After reading it last year, I decided not to eat industrial meat, and have been industrial meat free for almost a year. The book put local eating into the spotlight for me, and because of that, my family eats fresher, more whole, tastier, more environmentally friendly foods, and we're all healthier for it. It would be easier for more people to make the eat local plunge if local, seasonal, sustainably and humanely raised meats and dairy and vegetables were available to everyone in the grocery store at prices comparable to conventionally grown, but with current farm subsidies, it is cheaper for big businesses to raise feedlot animals that destroy the environment, cheaper to produce high fructose corn syrup and hydrogenated fats, cheaper to pump into our supermarkets all the things that make us unhealthy than it is to raise real, honest to goodness food.

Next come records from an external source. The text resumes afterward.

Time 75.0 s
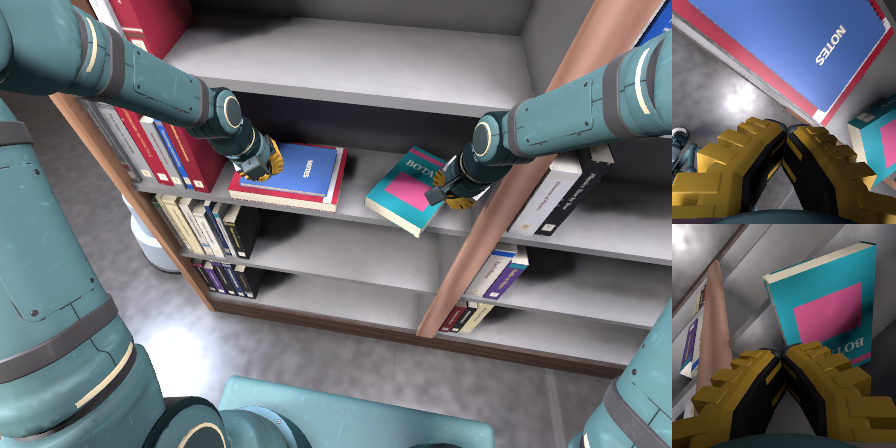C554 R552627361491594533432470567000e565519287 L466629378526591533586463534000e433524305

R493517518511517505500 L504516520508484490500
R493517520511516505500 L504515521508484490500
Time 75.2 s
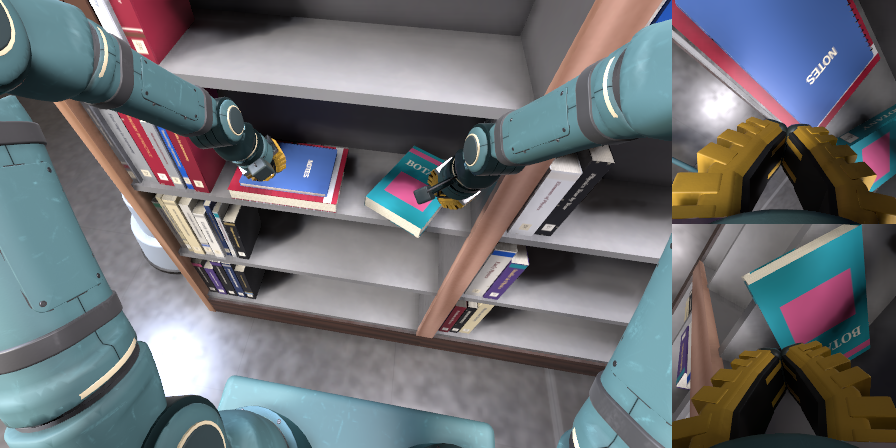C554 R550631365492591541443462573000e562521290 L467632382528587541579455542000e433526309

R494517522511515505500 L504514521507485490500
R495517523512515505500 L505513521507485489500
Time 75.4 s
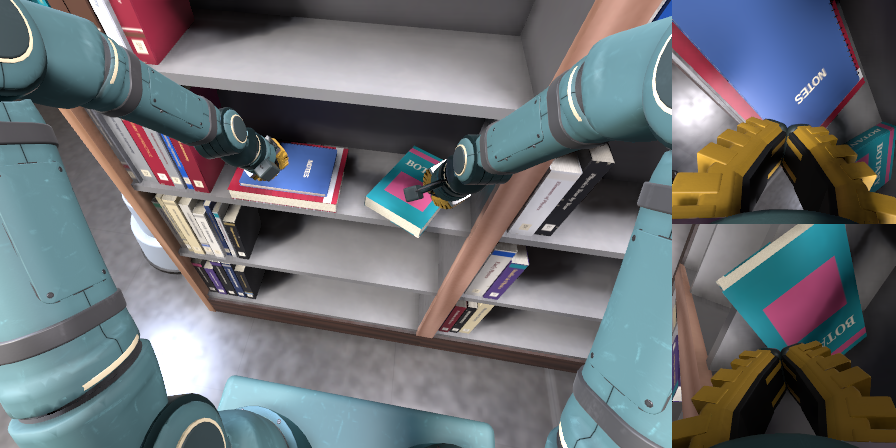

Pollan recently wrote a piece about the farm bill in the NY Times that is worth reading.
Americans have begun to ask why the farm bill is subsidizing high-fructose corn
syrup and hydrogenated oils at a time when rates of diabetes and obesity among
children are soaring, or why the farm bill is underwriting factory farming (with
subsidized grain) when feedlot wastes are polluting the countryside and, all too
often, the meat supply. For the first time, the public health community has
raised its voice in support of overturning farm policies that subsidize
precisely the wrong kind of calories (added fat and added sugar), helping to
make Twinkies cheaper than carrots and Coca-Cola competitive with water. Also
for the first time, the international development community has weighed in on
the debate, arguing that subsidized American exports are hobbling cotton farmers
in Nigeria and corn farmers in Mexico.
Daily Menu
Breakfast
2 egg omelet with 1 piece bacon (1 Point), bok choy, and red bell pepper
tea
orange
Lunch
Curried lentils with brown rice
steamed broccoli and cauliflower
2 c. milk
Dinner
Bean and barley soup (beans from Phipps in Pescadero, barley from grain CSA, veggies from Full Belly Farm)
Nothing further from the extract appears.